CLI を使用したシステムでの MDisk の作成

コマンド・ライン・インターフェース (CLI) を使用して、システム上に MDisk を作成できます。

始める前に

重要: システムに MDisk を MDisk として追加すると、その MDisk 上のデータはすべて失われます。MDisk にデータを保持する場合は (例えば、以前は管理されなかったストレージをインポートするため)、代わりにイメージ・モード・ボリュームを作成する必要があります。

システムがセットアップされ、バックエンド・ストレージが構成されていることが前提です。
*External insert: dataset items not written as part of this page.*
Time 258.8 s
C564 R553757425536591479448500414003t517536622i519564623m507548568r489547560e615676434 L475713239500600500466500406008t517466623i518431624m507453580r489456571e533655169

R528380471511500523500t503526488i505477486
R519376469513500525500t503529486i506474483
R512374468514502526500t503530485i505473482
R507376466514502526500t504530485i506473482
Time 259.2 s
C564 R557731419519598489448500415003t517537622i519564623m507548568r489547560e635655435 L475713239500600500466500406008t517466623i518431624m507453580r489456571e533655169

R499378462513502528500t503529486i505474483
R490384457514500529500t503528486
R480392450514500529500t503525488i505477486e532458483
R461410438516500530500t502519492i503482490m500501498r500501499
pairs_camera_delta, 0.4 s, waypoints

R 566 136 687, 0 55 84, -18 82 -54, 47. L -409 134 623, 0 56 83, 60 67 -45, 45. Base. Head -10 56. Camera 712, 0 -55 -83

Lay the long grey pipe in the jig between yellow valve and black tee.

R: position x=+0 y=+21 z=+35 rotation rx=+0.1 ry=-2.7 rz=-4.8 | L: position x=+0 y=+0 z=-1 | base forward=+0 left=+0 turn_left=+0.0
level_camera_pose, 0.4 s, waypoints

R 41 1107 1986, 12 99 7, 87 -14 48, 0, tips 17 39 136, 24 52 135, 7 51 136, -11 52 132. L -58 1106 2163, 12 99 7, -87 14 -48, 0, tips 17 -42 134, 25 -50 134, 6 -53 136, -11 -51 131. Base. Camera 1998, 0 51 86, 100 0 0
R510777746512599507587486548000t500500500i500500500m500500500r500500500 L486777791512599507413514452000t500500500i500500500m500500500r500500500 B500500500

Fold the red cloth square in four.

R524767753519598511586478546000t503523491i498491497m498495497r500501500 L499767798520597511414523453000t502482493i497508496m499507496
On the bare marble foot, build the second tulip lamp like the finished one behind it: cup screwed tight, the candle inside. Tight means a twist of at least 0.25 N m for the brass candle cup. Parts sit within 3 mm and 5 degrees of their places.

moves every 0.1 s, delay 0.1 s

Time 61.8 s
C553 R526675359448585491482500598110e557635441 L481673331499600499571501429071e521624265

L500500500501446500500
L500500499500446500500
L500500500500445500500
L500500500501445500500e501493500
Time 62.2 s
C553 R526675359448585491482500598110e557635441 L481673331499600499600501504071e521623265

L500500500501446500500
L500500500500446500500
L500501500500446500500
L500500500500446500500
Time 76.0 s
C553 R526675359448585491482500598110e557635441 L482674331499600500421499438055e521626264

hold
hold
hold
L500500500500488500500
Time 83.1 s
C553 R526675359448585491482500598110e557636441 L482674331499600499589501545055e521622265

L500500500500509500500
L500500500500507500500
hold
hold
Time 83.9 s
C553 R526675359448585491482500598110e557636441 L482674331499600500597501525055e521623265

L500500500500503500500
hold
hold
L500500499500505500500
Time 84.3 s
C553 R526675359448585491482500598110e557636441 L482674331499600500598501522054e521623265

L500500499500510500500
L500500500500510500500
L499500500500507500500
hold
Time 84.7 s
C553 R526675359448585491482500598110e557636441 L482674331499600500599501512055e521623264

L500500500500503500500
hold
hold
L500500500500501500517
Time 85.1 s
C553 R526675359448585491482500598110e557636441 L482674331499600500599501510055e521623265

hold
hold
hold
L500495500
すべての MDisk が同じ RAID タイプであることを確認してください。システムに複数の Storage Tier がある場合、同じ Tier 内のすべての MDisk が同じ RAID タイプであることを確認します。同じ Tier にあるすべての MDisk は、類似のパフォーマンス特性を備えた同種のものであることが求められます。そうでない場合、バックエンド・ストレージに含める Storage Tier は 1 つのみにしなければならず、すべての MDisk は、類似のパフォーマンス特性を備えた同種のものにする必要があります。

このタスクについて

最良の計画を立てた場合でも、環境が変化する可能性があり、その場合はバックエンド・ストレージの作成後にその再構成が必要になります。バックエンド・ストレージに備わっているデータ・マイグレーション機能を使用すると、入出力を中断せずにデータを移動できます。

システムのエクステント・サイズの選択

新規の各システムのエクステント・サイズを計画するときは、以下の要因を考慮します。
  • ストレージ・プールのエクステント・サイズを指定する必要があります。
  • エクステント・サイズを後で変更することはできません。このサイズは、一定でなければなりません。
  • バックエンド・ストレージのエクステント・サイズは異なっていても構いません。しかし、そのために、データ・マイグレーションの使用に制限が生じます。
  • エクステント・サイズは、システム内のボリュームの最大サイズに影響します。エクステント・サイズを大きくするとシステムが管理できるストレージの総量が増え、エクステント・サイズを小さくするとストレージ割り振りのきめ細かい制御が可能になります。
重要: 異なるシステムに異なるエクステント・サイズを指定できます。ただし、エクステント・サイズの異なるシステム間での (ボリュームの) マイグレーションはできません。可能ならば、すべてのシステムを同じエクステント・サイズで作成してください。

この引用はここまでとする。